Jealousy: Yeah, big banks have big budgets. Even when using a percentage metric, like Cyber FTE over total employee population or % of Cyber Budget vs IT Budget, your situation is unique. A few years ago, I was talking with a large bank CISO and they stated that their budget was unlimited. I do not even understand that statement and fear it can lead to waste and inefficiency. Ironically, some of my friends think my budget is “unlimited” because of the size of my company. I assure you it is not. But that is a relative measure.
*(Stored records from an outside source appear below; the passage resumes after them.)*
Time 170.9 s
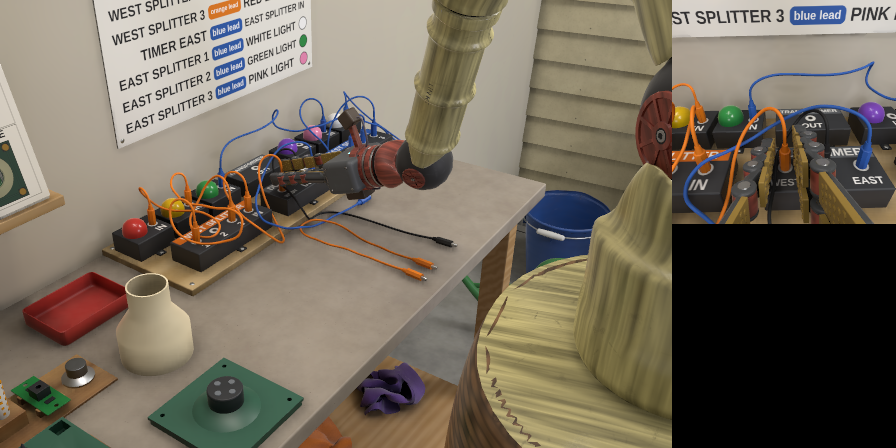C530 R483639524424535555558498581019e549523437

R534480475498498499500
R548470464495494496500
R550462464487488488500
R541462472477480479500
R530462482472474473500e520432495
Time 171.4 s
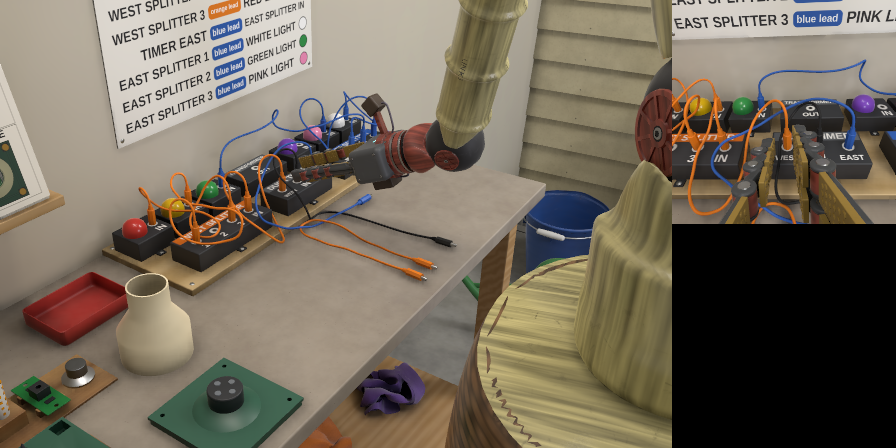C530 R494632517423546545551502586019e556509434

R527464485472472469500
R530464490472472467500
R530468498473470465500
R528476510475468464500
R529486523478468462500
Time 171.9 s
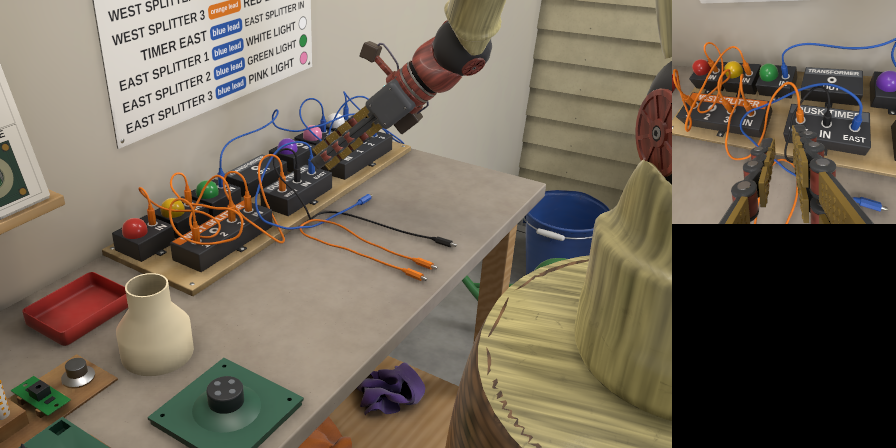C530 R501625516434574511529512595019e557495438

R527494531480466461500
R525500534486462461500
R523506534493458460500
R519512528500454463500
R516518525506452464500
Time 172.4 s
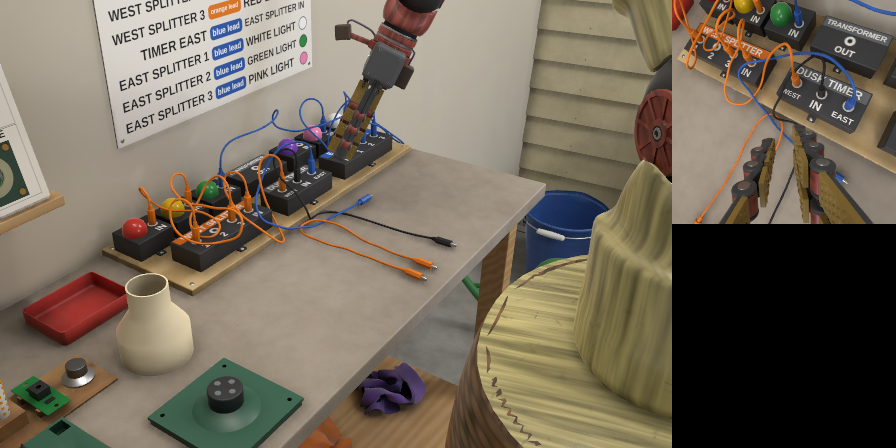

Accolades: Related to ego, maybe the same thing. We often toil in obscurity and crave a little recognition. But if that is driving this kind of decision, then tread lightly. Plus, the spotlight brings attention, and not always the welcome kind. Brag too hard and you might create a target for security researchers, activists or hackers.
Back in 2010, there was a cyber consulting company named HB Gary. Their CEO publicly outed and shamed some Anonymous hackers, calling them script kiddies. They took offense and so thoroughly compromised the firm within 24 hours.
Comparables: I often remind my teams that it is easier to grade someone else’s homework than to come up with original material. Sometimes we have to be willing to “blaze a trail” and then absorb the critiques and improve the proposal. Org structure is no different. It is easy to read a study or copy a successful team and run with it. Just make sure you put a critical eye on it and relate it to your situation. What is good for the goose is not always good for the gander.